By Kenneth Tiven in the US

The Trump Administration lost the US presidential election popular vote, the Electoral College vote, and then lost 59 court cases trying to overturn the defeat that signaled the end of a controversial president. The president’s unwavering belief in a compliant judiciary and using the cheapest lawyers available did not save him. Instead he doubled down on a bad strategy by attacking the courts and the “faithless” judges he had appointed expecting fealty not legal reality.

Unwilling to accept the traditions of a democracy, his effort is to delegitimize President Joe Biden while raising hundreds of millions of dollars, ostensibly to fight imaginary election fraud before leaving the White House on 20 January 2021. Those few Republican officials who have publicly rejected his claims of fraud have earned criticism by the president and physical threats from among the most disappointed Trump supporters.

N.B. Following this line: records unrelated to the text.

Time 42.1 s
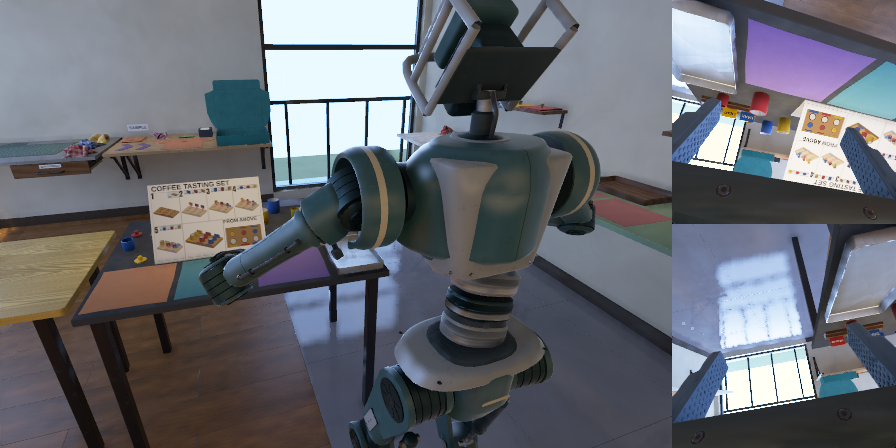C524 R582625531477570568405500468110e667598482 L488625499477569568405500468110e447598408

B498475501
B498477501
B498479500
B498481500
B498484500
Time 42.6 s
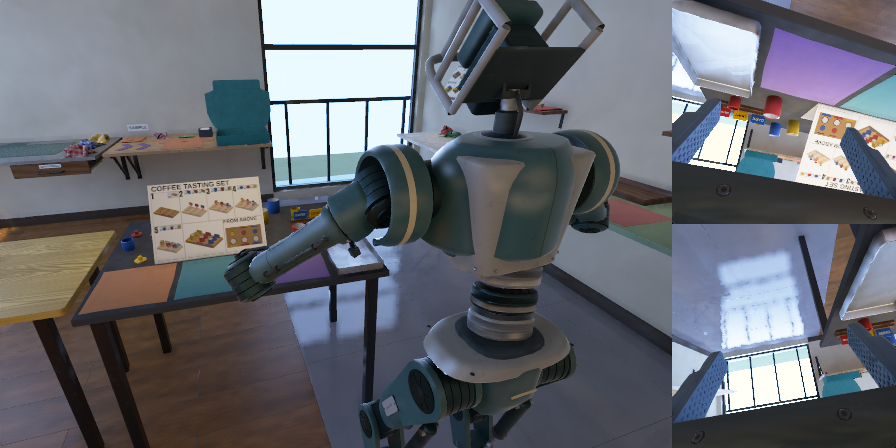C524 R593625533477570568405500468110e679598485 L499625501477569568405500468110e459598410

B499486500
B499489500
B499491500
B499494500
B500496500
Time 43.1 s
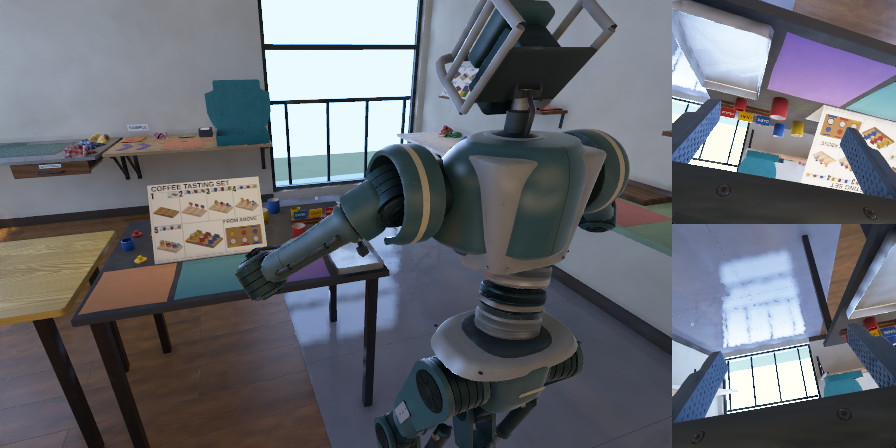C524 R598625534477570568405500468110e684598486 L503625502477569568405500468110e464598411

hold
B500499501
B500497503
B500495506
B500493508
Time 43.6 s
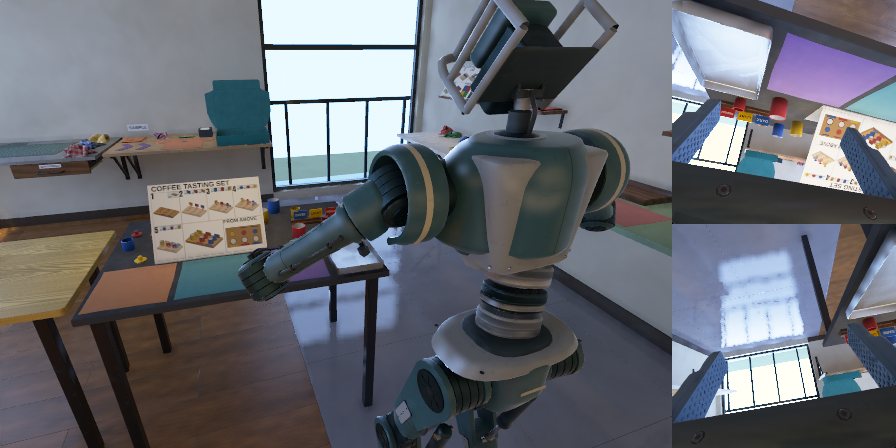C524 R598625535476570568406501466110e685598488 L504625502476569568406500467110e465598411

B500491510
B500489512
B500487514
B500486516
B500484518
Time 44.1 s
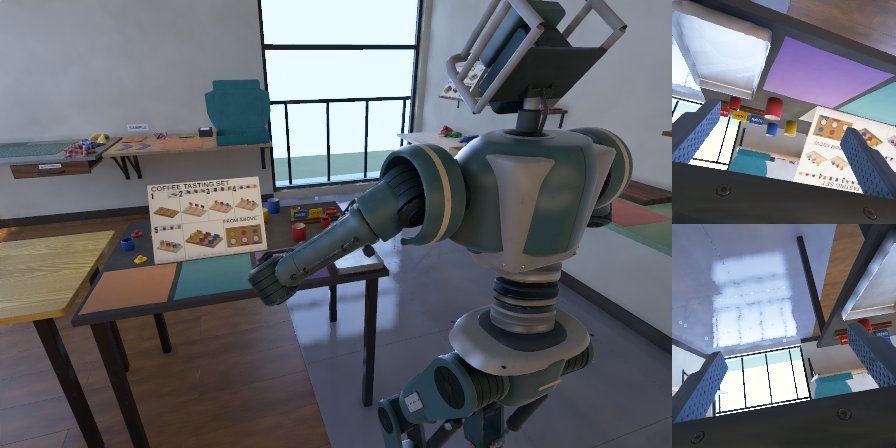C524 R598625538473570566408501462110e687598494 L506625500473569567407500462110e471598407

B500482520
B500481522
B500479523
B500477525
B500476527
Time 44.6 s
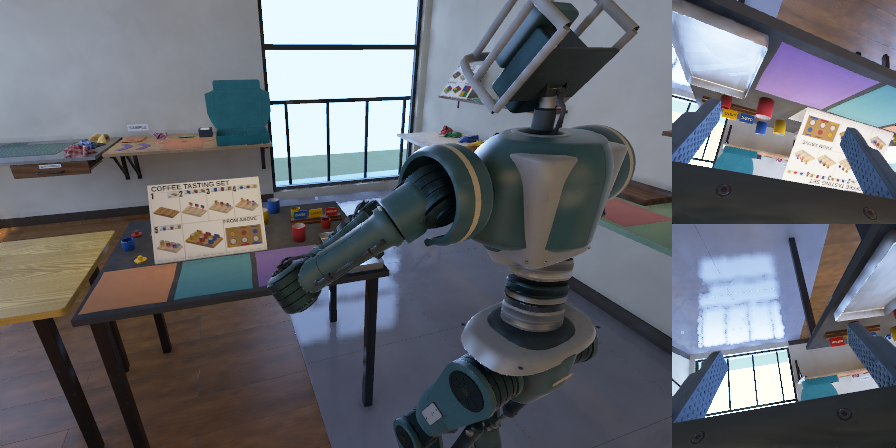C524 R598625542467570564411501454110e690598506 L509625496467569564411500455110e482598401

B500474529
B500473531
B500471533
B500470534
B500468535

Battling a pandemic you cannot see or solve easily is not just an American political problem, but also a global issue. The inability of governments to mobilize both resources and public opinion on a community response reveals the thin thread of rational civility that ties many nations together.  When medicine gets politicized people die as needlessly as in an unexpected natural disaster. 

This profound failure of the American democracy didn’t start with Donald Trump. The roots are deep in the anti-Communist fear mongering of the John Birch Society back in post-WW2 California, an alternate reality fever that birthed political careers for both Richard Nixon and Ronald Reagan.

Now, 70 years later, death dominates the news as the USA staggers toward 400,000 COVID-19 virus victims by Inauguration day in January. Global infections increase, helped by a decrease in emotional endurance for lockdowns and restraints on personal behavior. Political leaders use sycophantic media and social network friends to convince supporters this is an overblown crisis driven by media organizations opposed to Trump.

It is the infectious feature, apparently increasing by mutations of the virus that has filled hospitals in the US. The threat is serious health rationing as Intensive Care  (ICU) beds become unavailable. Cold weather and more time indoors is not helping because people can’t resist socializing, thus ignoring masks and social distancing as preventative measures.

This reporter’s son is finishing his senior high school year sitting in his room in front a computer for on-line classes. College next year might be the same. Is this desirable? Certainly more than dying. He’s getting to spend more time with his parents than he or we expected.

How, you might ask, can a nation that spends trillions of dollars annually on “defense” which it defines as the military– with all the weapons and science derived systems– cannot focus on combating a medical pandemic killing citizens and economic activity.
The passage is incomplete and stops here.